American Companies Failing to Address Retention of E-mail, Electronic Documents

Nearly half of American companies haven't adopted records retention policies for e-mail and other electronic documents, despite the serious issues raised about corporate records keeping over the past two years.

In a new survey of 2,200 records managers, 47 percent said their company does not include electronic records in its retention and destruction schedules. Nearly six in 10 companies (59 percent) reported having no formal policy concerning the retention of e-mail.

Even more disturbing, 46 percent of companies reported having no system for placing holds on records in the event of pending litigation or a regulatory investigation -- leaving open the possibly that records critical to a legal matter could be destroyed. Moreover, 65 percent said their company's hold order policy, if one existed, did not include electronic records.

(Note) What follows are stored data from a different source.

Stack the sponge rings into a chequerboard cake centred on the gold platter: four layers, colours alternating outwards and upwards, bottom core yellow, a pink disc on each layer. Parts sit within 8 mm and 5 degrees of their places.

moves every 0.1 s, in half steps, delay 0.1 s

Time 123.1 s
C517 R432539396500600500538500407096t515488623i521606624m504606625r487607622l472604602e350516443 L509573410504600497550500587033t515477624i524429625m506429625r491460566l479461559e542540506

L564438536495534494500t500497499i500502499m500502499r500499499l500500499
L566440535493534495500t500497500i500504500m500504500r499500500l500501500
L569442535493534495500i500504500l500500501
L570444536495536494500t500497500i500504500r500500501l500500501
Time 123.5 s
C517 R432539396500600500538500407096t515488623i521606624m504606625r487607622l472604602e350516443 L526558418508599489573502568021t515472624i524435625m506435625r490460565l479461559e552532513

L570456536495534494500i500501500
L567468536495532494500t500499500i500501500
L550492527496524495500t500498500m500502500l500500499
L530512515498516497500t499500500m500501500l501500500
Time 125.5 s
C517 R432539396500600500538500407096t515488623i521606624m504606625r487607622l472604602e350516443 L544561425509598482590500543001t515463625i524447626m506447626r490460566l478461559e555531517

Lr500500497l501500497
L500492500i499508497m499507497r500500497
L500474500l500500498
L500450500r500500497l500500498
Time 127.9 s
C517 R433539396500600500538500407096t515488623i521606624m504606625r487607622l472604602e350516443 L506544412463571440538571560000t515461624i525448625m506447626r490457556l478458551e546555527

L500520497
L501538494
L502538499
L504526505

"With most business documents and so much correspondence created and sent electronically today, it's amazing that companies are not taking e-records more seriously, especially given what happened to Andersen," said Peter R. Hermann, executive director and CEO of ARMA International. "Records, whether they are on paper or electronic, must be managed in the same fashion to ensure they can be properly retrieved when needed and are purged on a set schedule according to when their useful time has passed."

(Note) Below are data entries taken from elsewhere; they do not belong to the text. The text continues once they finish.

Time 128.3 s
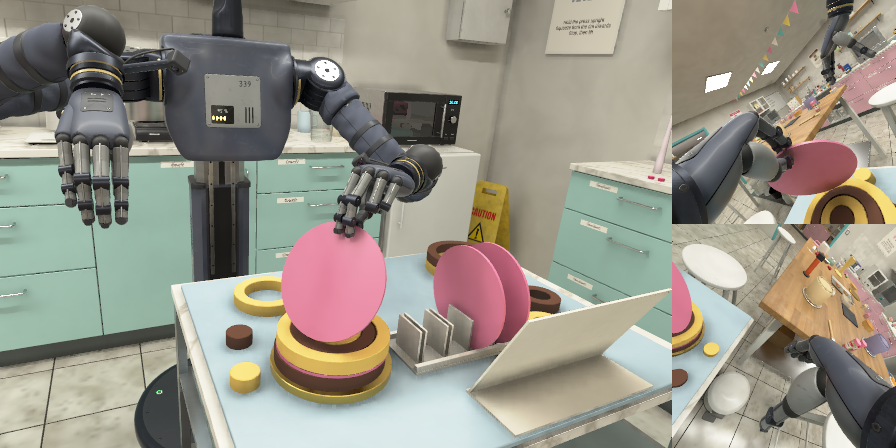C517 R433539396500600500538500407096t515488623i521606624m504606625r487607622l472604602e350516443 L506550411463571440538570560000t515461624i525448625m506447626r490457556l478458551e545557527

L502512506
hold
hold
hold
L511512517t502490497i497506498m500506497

Unlike paper records being overseen by certified records managers, the information technology department handles oversight for electronic records in 71 percent of companies, the survey found. Yet two thirds (67 percent) of records managers surveyed said their colleagues might be computer experts, but they don't understand the concept of "life cycle management" -- a core principle of records management, which concludes that documents have a life, and ultimately a death.

"E-mail and electronic documents need to be treated as records, not data," said John F. Mancini, president and CEO of AIIM International. "Without a set program for destruction of outdated e-records, a company faces the possibility that a subpoena will require the retrieval and legal review of so many e-mails and other electronic files that the most economical decision is to settle the case."